I then had to leave the Freedom trail to catch my bus down to Hyannis but I planned to pick up where I left off in a few days time. As I walked to the bus station I noticed the number of European/English tour groups that were using the trail. I suppose Boston has what the English love, beautiful buildings and an interesting history, and that sense of stepping back in time. And as for the fact that the trail is subconsciously anti-British. Well, we have seen it all before and can live with that..can't we?
Just before this is a lovely courtyard where wall plates commemorate those who died at the battle of Bunker Hill. With trees and benches this is a beautifully genteel part of Boston and the streets narrow here to give a real sense of the past. The Old North church itself is a lovely Anglican church made of whitestone and a wood-beam carved interior. It was packed with tour groups when I was in there so I left and followed the red trail uphill to the Copps Hill burial ground.

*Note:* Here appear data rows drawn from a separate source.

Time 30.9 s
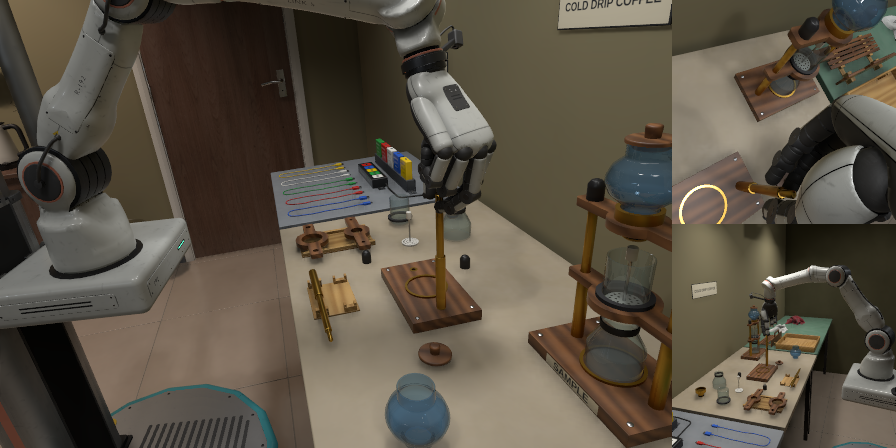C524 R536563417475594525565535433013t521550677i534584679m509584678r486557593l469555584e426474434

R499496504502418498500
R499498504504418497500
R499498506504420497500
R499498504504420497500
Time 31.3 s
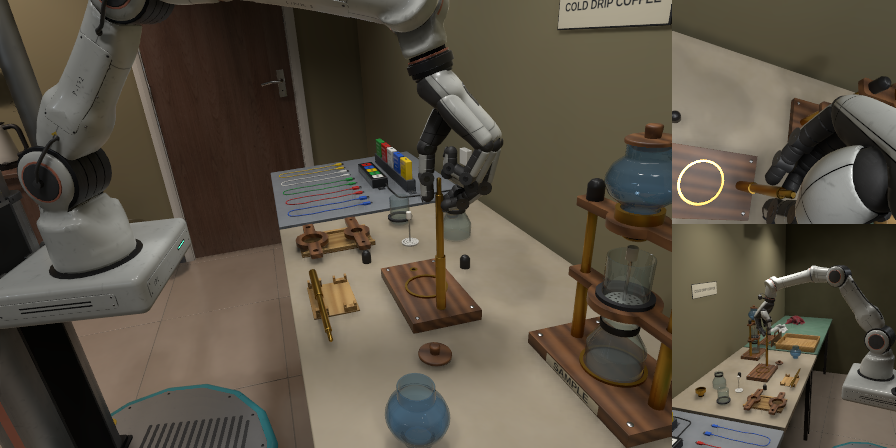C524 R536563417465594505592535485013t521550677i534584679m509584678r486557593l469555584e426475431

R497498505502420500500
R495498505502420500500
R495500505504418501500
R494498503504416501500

With the exception of New Orleans, this is one of the few parts of America that still looks the same way it did hundreds of years ago. This is reinforced by the brownstone Georgian houses and cobbled streets and the absence of traffic. The burial ground itself is a beautifully kept cemetery with trimmed grass and expansive views over Boston harbour. This is where British troops aimed their cannons ready for the battle of Bunker hill. And the tip of the Bunker Hill monument is visible from this high bit of ground. In fact in this spot you get a good idea of Boston's original intention, that of a port.
Then under the underpass (why have they put a freeway through the centre of historic Boston?)and across the bridge to Charlestown. Here the Freedom trail became a little obscured as it passed a construction site. And there followed an amusing sight of tourists scouring through the dust and rubble trying to pick it up again. Then the wonderful Charlestown naval yard with USS Constitution - "Old Ironsides" which was built in 1797 and was used in the war of 1812. This was a terrific ship to explore and I like so many other tourists couldn't help but play with the Bofors gun.
Then up through the Brownstone streets to the Bunker hill monument. This area is gorgeous and the walk uphill takes you past Georgian houses and ornate lampposts. At the top of the hill is a huge tower marking the spot of the battle of Bunker hill. Inside is an uninformative museum with diorama's showing the battle. But also 300 steps leading up to the top of the tower which give excellent views of the harbour and north Boston. On my way out I was accosted by a character dressed in 18th garb who informed me the monument was to commemorate the battle and to chant "Down with the British! Down with the British!".
I looked at him with amazement.
"But I am British."
So that was the end of the Freedom trail and I must admit it is a wonderful idea and showed me parts of Boston I would never have wandered into on my own. It has that wonderful sense of stepping back in time and its inhabitants are very proud of its history. But in many ways it was very unsatisfactory. As you wandered the streets you noticed the names - Hull Street, Fleet Street and Richmond Street. And realise there are stories behind the names. I wanted to know what life was like in 18th century, for rich or poor, black and white. And Freedom trail, despite its hyperbole, did not accomplish this.
But as I waited for my bus to Washington I walked along the Charles River to the Harvard bridge and looked across the water. There were joggers in the park and yachts and rowers on the river, all silhouetted against the skyscrapers of downtown Boston. And there is no denying it - this is a great city.